There has been a growing interest in the field of human–computer/ human–machine interaction. In [
10], authors proposed a system combining various text-to-speech engines to develop a flexible text to speech engine. The new interaction method works exemplarily, but it does not know the context of location or situation it is placed. To overcome this problem, ‘HARK’ robot audition system [
11] was developed. The system consists of sound modules, namely source localization, sound partition and automatic speech recognition of separated speech signals that work on any mobile with different microphone configuration. This recognizes the quality of the speaker with the help of speakers mounted on it and can identify the direction and intensity of the sound.
Automatic sound level adjustment has always been a necessity for various reasons. In [
12], a system for automatic volume control was developed. In most cases, coworkers in a working environment gets disturbed due to loud sound that is generated when two user communicate accidentally. To overcome this, mobile remote presence (MRP) system [
13] was developed to identify the impacts of the sidetone operation in the audio–visual context for annoyance reduction. Automatic volume control for preserving intelligibility [
14] was developed to overcome the noise levels of the surroundings that change abruptly or can be transient. Due to repeated occurrences, it is difficult to alter the volume of an audio device by humans to adjust for the changing noise levels. Therefore, a system is necessary to avoid this problem and to analyze the background noise using the microphone in real time.

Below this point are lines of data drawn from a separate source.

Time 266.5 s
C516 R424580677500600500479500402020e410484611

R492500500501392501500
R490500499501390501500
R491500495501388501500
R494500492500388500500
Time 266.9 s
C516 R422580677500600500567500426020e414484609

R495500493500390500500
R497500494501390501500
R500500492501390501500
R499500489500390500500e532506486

It compensates only for fluctuating noise in the frequency and time domains that interferes with the intelligibility of speech.
Auditory perspective taking [
15] is a concept where the system imagines about being in a new environment or place and predicts what they can hear and how it will affect their general comprehension. With this knowledge of another’s auditory perspective, user can adapt to his auditory output to overcome ambient and environmental differences and ensure the quality of the conversation. Robot self-noise (or ego noise), echoes, and reverberation are common interferences that factor in this problem. A prototype robotic interface that uses perspective taking is developed [
15] to estimate the effectiveness of its own speech presentation and takes steps to improve intelligibility for human listeners. Here, the robot produces communication more smartly by context awareness and adjusts the volume accordingly. This success confirms the importance of these emerging roadmaps in user interface design, and the developed prototype shows the wide range of skills available to a perspective taking of the robotic interface. Adaptive volume control is one of the important features in mobile application. A new reinforcement learning based application named as RE–IN [
16] was developed for android platform for automatic volume control and screen brightness adjustment based on the surrounding noise while playing games. However, the developed application mainly relies on the ambient noise to adjust the volume and do not consider the human activity and state as it was mainly designed for gaming.

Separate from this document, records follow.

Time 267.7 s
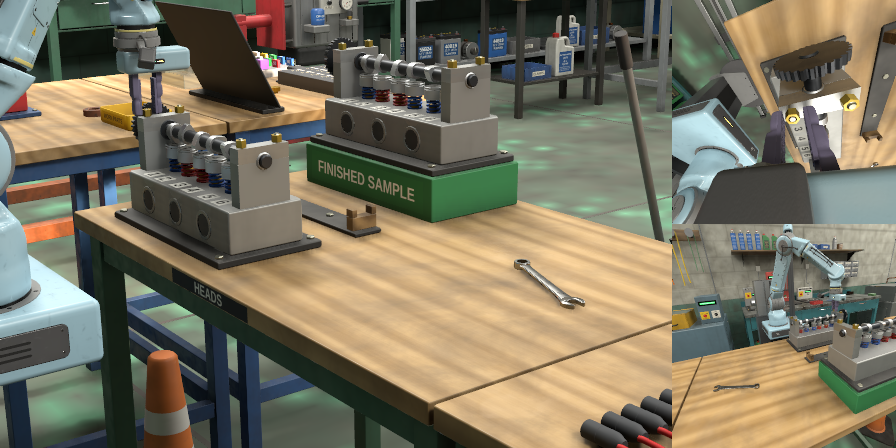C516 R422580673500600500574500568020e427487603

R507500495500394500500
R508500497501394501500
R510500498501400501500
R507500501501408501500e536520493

Mobile phone user community is required to be aware of sensors function and ability. For this purpose, machine learning has been employed to bridge the gap between the sensor developers [
17] and mobile phone users. The knowledge base technique gives a clear picture about the functions of mobile sensors and its durability in various smart phones and provides the user with the required knowledge to select the best sensor for mobile applications. Researchers have shown that mobile sensor sampling algorithm [
18] performs best in terms of energy saving as well as mobile area coverage by considering the input under normal walking performed by the human. This algorithm utilizes velocity of human as an important feature for mobile sensing in order to overcome the overlaps caused by spatial regularities. These works highlight the need for development of applications that rely on user activity and user state in order improve the performance of the device and provide comfort to the user.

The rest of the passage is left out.